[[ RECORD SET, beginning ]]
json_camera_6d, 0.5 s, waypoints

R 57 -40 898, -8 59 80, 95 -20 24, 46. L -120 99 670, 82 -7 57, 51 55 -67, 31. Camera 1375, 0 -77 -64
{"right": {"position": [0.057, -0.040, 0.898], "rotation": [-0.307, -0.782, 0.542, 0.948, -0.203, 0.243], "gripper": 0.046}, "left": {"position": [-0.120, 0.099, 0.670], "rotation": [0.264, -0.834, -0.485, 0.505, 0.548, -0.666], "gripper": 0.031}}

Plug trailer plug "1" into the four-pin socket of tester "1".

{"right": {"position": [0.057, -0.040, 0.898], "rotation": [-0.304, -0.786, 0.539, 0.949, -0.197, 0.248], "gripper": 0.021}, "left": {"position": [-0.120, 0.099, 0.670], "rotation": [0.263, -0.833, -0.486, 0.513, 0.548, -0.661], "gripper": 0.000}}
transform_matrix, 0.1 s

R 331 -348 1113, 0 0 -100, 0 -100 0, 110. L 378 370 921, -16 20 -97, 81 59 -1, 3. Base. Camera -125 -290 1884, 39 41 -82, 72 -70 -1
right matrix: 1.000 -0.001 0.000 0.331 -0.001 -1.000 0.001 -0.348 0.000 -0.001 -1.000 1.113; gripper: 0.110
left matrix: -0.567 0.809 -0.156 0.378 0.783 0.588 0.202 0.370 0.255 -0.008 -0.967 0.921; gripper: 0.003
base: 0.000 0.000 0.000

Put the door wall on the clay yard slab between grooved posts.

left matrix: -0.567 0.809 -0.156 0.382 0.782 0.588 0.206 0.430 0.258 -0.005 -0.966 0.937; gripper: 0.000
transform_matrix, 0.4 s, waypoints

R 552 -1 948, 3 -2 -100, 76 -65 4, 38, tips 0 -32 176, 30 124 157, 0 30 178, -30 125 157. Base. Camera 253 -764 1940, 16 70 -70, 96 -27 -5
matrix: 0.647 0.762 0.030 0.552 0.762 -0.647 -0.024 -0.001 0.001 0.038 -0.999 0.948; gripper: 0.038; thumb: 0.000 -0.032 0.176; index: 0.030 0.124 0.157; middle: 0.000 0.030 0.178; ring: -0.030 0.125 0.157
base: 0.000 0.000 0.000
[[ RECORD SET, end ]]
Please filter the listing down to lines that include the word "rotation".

{"right": {"position": [0.057, -0.040, 0.898], "rotation": [-0.307, -0.782, 0.542, 0.948, -0.203, 0.243], "gripper": 0.046}, "left": {"position": [-0.120, 0.099, 0.670], "rotation": [0.264, -0.834, -0.485, 0.505, 0.548, -0.666], "gripper": 0.031}}
{"right": {"position": [0.057, -0.040, 0.898], "rotation": [-0.304, -0.786, 0.539, 0.949, -0.197, 0.248], "gripper": 0.021}, "left": {"position": [-0.120, 0.099, 0.670], "rotation": [0.263, -0.833, -0.486, 0.513, 0.548, -0.661], "gripper": 0.000}}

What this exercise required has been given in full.